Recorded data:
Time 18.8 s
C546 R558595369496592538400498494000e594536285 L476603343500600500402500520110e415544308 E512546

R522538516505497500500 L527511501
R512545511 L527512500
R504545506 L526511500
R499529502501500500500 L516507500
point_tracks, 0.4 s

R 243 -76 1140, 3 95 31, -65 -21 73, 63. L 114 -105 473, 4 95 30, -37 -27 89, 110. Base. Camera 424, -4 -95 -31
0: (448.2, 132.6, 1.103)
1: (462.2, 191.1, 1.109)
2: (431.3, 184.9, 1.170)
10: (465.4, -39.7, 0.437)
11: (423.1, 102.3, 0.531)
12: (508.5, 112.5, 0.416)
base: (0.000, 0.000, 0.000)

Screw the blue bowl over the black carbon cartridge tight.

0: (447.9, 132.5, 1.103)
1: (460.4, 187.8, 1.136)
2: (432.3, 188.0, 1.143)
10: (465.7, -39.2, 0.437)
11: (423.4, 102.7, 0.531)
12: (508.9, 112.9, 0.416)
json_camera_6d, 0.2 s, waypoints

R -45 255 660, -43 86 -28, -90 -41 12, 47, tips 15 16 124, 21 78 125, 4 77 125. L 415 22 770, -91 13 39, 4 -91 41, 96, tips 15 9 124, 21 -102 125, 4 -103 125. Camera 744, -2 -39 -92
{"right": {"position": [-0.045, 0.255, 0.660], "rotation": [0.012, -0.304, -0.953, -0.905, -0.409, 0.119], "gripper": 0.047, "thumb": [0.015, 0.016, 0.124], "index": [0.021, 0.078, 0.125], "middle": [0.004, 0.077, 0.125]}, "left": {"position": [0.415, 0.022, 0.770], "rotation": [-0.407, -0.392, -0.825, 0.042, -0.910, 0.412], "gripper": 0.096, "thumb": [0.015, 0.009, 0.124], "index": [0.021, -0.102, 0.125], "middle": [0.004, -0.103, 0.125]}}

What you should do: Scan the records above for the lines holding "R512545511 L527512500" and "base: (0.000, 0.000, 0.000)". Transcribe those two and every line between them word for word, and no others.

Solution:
R512545511 L527512500
R504545506 L526511500
R499529502501500500500 L516507500
point_tracks, 0.4 s

R 243 -76 1140, 3 95 31, -65 -21 73, 63. L 114 -105 473, 4 95 30, -37 -27 89, 110. Base. Camera 424, -4 -95 -31
0: (448.2, 132.6, 1.103)
1: (462.2, 191.1, 1.109)
2: (431.3, 184.9, 1.170)
10: (465.4, -39.7, 0.437)
11: (423.1, 102.3, 0.531)
12: (508.5, 112.5, 0.416)
base: (0.000, 0.000, 0.000)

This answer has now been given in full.